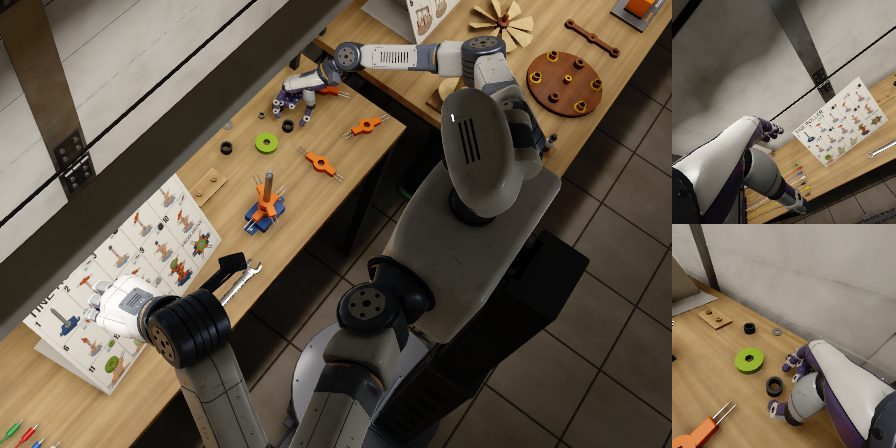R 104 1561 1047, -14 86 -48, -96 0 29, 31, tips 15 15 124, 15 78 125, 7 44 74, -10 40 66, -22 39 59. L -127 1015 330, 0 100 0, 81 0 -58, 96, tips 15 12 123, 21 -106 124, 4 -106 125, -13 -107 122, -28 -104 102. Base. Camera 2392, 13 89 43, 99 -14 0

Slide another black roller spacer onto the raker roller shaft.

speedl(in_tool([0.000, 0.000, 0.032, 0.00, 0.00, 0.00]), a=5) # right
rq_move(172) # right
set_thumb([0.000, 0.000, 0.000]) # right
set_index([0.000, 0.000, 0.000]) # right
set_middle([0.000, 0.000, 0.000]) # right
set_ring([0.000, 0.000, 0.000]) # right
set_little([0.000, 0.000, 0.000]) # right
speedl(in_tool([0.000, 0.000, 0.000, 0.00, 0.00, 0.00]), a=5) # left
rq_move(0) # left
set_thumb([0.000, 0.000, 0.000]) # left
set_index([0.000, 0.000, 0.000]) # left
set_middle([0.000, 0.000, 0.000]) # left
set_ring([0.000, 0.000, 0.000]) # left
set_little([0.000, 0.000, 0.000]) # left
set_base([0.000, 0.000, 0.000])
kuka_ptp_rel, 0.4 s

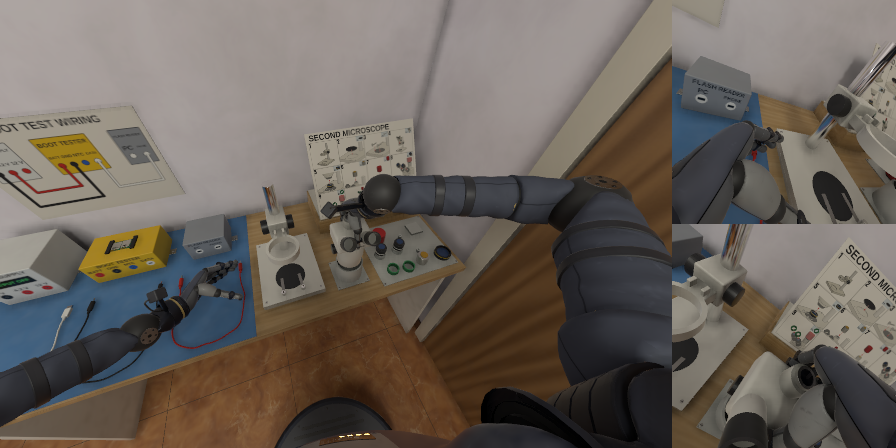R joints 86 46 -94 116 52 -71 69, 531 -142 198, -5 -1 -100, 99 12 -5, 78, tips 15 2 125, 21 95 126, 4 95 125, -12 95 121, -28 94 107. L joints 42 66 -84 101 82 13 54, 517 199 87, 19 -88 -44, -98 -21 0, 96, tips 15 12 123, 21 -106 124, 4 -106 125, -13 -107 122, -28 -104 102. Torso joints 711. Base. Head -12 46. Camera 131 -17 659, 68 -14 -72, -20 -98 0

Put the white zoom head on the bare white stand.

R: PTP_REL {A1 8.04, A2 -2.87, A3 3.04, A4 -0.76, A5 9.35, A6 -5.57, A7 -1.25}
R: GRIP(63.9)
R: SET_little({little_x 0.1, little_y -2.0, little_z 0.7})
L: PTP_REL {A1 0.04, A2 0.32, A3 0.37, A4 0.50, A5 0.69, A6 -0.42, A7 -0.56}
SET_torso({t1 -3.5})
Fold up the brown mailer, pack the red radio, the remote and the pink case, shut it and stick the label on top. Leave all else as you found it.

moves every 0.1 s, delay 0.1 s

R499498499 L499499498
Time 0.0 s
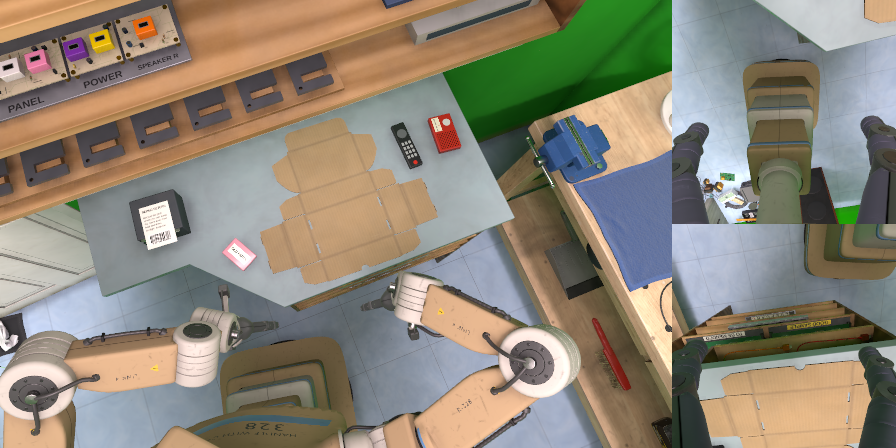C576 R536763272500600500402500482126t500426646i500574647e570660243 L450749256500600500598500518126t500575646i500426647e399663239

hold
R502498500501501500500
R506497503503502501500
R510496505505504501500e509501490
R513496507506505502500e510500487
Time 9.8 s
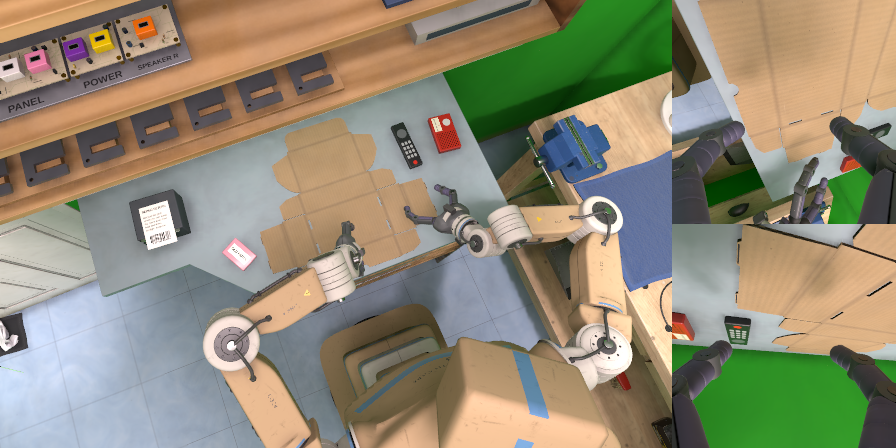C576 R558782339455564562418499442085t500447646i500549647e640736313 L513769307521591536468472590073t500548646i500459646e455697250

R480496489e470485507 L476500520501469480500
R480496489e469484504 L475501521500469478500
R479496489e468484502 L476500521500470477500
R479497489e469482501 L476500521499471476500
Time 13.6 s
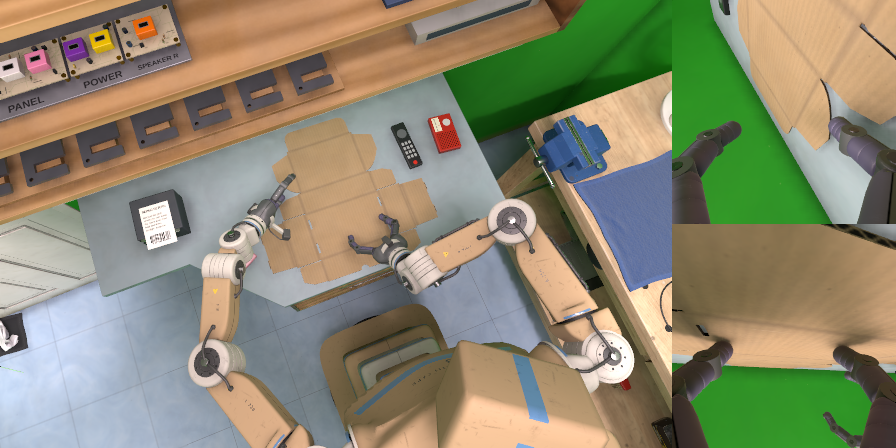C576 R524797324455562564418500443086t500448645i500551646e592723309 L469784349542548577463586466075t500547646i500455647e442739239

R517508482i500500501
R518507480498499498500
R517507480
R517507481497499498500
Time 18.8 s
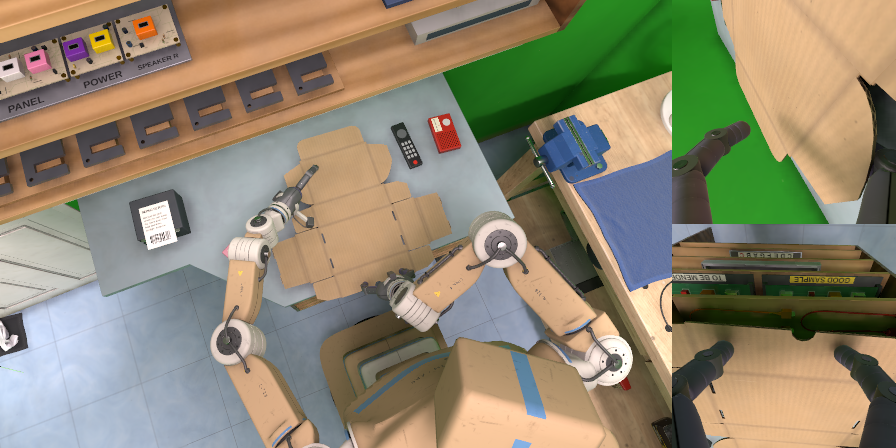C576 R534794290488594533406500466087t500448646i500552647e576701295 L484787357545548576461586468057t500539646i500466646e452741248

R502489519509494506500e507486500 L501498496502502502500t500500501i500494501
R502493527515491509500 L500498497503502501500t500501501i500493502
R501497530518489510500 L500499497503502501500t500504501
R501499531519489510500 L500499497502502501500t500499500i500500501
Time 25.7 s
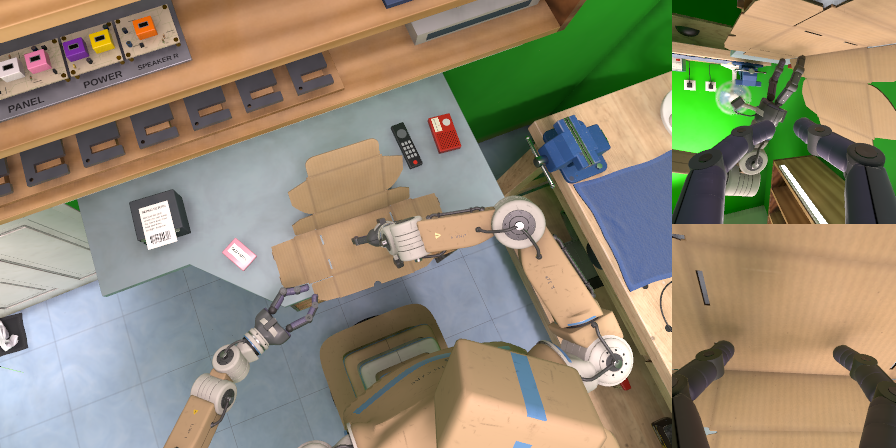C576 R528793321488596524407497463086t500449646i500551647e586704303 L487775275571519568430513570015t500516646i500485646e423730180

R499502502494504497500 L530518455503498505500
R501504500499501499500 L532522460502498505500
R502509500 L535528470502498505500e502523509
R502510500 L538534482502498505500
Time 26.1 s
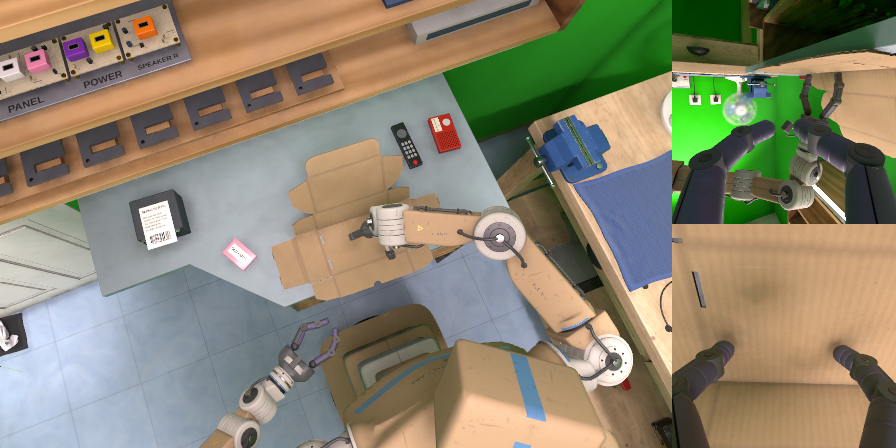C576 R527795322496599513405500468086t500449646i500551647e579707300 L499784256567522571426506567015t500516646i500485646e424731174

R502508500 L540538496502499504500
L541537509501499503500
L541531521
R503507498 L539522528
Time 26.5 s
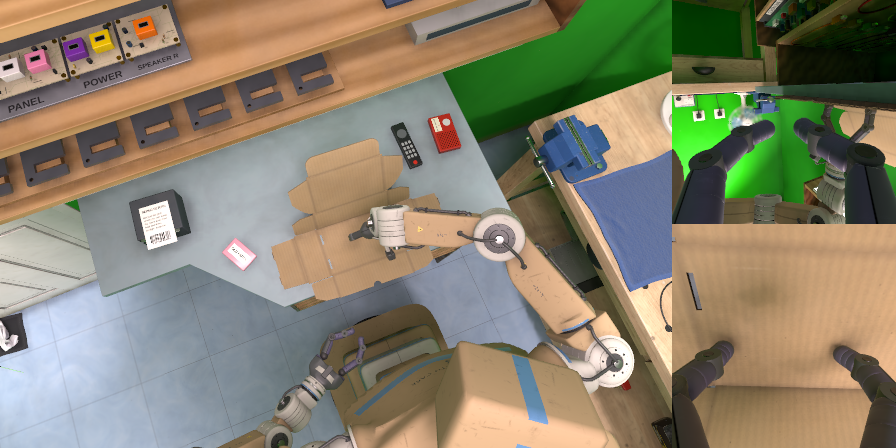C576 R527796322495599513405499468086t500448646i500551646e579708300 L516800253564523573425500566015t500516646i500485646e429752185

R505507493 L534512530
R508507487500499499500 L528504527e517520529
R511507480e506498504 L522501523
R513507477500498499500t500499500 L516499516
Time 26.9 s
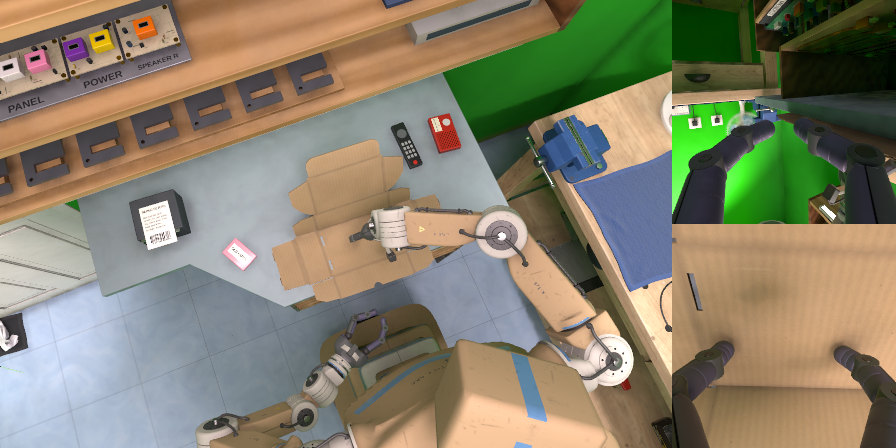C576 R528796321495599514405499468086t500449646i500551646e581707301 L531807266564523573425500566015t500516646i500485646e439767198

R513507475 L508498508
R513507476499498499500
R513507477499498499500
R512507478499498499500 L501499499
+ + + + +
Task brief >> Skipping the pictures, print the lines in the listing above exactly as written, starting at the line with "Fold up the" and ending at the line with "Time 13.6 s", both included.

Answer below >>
Fold up the brown mailer, pack the red radio, the remote and the pink case, shut it and stick the label on top. Leave all else as you found it.

moves every 0.1 s, delay 0.1 s

R499498499 L499499498
Time 0.0 s
C576 R536763272500600500402500482126t500426646i500574647e570660243 L450749256500600500598500518126t500575646i500426647e399663239

hold
R502498500501501500500
R506497503503502501500
R510496505505504501500e509501490
R513496507506505502500e510500487
Time 9.8 s
C576 R558782339455564562418499442085t500447646i500549647e640736313 L513769307521591536468472590073t500548646i500459646e455697250

R480496489e470485507 L476500520501469480500
R480496489e469484504 L475501521500469478500
R479496489e468484502 L476500521500470477500
R479497489e469482501 L476500521499471476500
Time 13.6 s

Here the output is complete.